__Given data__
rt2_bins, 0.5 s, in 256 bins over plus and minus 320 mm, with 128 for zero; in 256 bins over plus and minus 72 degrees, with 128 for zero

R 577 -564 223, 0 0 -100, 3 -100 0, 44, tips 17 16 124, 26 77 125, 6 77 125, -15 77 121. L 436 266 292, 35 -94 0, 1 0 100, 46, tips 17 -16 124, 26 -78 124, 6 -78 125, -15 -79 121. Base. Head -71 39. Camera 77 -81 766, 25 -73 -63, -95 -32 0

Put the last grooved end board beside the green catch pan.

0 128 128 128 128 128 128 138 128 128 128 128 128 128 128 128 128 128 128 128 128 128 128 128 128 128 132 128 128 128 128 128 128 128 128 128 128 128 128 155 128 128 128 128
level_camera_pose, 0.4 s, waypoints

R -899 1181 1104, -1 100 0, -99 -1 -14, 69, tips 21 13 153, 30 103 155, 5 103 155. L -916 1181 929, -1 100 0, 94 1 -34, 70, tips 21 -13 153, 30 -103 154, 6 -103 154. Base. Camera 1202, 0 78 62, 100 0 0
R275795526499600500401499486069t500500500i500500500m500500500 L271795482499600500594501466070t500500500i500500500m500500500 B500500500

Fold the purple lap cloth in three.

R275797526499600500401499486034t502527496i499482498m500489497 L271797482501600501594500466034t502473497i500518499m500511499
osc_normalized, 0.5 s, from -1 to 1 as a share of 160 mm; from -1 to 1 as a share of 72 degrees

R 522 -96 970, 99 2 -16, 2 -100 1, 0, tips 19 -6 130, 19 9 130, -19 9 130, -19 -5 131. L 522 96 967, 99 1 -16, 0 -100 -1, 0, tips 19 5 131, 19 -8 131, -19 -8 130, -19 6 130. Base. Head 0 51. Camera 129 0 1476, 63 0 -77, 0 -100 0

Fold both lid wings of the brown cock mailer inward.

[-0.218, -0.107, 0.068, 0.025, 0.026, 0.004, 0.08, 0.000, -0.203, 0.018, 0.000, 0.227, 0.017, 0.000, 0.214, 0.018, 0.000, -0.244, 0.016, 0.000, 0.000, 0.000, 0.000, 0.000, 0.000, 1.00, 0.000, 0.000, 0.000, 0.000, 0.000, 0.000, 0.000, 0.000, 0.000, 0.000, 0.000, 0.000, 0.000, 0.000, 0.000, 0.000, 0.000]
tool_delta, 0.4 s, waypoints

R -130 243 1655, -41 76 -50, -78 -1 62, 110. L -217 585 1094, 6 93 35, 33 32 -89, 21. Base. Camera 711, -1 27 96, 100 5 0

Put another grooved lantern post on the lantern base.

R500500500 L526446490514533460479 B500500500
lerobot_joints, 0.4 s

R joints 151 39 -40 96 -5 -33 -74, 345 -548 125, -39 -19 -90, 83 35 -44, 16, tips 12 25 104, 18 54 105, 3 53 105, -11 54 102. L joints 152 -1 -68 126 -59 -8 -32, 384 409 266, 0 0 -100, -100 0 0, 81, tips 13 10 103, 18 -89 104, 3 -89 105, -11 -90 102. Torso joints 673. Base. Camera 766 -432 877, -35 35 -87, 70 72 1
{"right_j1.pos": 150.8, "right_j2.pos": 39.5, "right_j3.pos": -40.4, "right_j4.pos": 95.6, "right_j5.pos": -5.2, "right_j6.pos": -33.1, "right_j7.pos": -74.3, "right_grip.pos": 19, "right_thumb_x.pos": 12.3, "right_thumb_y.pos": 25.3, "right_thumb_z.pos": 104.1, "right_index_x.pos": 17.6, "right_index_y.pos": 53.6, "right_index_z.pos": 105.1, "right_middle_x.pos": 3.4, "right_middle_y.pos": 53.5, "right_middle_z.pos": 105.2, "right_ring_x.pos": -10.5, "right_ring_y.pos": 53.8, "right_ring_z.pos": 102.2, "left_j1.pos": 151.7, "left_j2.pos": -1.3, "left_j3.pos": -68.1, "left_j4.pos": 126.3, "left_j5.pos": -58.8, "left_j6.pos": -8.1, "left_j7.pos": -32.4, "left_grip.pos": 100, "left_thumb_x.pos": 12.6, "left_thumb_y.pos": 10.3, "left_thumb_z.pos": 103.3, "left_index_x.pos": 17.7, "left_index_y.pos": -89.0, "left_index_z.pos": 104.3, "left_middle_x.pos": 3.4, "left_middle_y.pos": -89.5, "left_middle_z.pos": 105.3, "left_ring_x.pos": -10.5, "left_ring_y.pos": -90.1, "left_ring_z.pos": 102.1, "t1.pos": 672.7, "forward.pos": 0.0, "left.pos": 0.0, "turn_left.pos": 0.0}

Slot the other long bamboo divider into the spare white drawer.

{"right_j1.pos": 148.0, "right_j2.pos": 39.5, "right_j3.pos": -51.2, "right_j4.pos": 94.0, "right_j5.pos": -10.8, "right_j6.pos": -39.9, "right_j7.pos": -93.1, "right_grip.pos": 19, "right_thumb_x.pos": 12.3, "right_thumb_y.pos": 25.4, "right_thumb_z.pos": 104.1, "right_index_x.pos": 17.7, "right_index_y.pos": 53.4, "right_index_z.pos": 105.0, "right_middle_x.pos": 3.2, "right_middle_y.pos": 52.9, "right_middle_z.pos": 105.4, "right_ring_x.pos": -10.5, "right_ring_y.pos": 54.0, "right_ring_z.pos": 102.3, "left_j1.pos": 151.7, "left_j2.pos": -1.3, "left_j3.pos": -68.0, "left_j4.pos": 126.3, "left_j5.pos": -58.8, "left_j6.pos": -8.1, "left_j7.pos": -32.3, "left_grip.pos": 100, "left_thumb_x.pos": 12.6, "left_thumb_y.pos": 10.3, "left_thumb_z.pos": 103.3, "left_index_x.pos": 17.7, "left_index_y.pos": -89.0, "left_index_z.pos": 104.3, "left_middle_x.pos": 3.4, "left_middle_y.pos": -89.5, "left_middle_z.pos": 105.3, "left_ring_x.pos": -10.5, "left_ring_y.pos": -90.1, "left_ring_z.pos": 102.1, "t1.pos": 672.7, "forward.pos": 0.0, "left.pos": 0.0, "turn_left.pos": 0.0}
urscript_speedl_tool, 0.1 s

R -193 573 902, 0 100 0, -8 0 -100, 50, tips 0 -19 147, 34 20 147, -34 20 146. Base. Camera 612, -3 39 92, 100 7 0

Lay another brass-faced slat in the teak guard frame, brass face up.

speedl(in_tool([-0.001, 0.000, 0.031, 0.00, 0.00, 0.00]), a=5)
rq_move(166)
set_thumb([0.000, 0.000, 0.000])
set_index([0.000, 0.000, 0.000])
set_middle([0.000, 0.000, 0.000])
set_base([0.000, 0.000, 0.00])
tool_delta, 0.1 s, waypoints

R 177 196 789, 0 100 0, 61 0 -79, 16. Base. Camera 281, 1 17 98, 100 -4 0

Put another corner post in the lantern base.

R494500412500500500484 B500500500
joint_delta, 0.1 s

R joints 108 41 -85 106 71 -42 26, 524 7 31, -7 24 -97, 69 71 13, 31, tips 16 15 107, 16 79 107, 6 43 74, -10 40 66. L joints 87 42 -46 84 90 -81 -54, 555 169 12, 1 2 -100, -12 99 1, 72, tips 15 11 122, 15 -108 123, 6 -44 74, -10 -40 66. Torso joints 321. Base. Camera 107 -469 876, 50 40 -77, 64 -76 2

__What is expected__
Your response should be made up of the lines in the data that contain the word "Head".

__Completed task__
R 577 -564 223, 0 0 -100, 3 -100 0, 44, tips 17 16 124, 26 77 125, 6 77 125, -15 77 121. L 436 266 292, 35 -94 0, 1 0 100, 46, tips 17 -16 124, 26 -78 124, 6 -78 125, -15 -79 121. Base. Head -71 39. Camera 77 -81 766, 25 -73 -63, -95 -32 0
R 522 -96 970, 99 2 -16, 2 -100 1, 0, tips 19 -6 130, 19 9 130, -19 9 130, -19 -5 131. L 522 96 967, 99 1 -16, 0 -100 -1, 0, tips 19 5 131, 19 -8 131, -19 -8 130, -19 6 130. Base. Head 0 51. Camera 129 0 1476, 63 0 -77, 0 -100 0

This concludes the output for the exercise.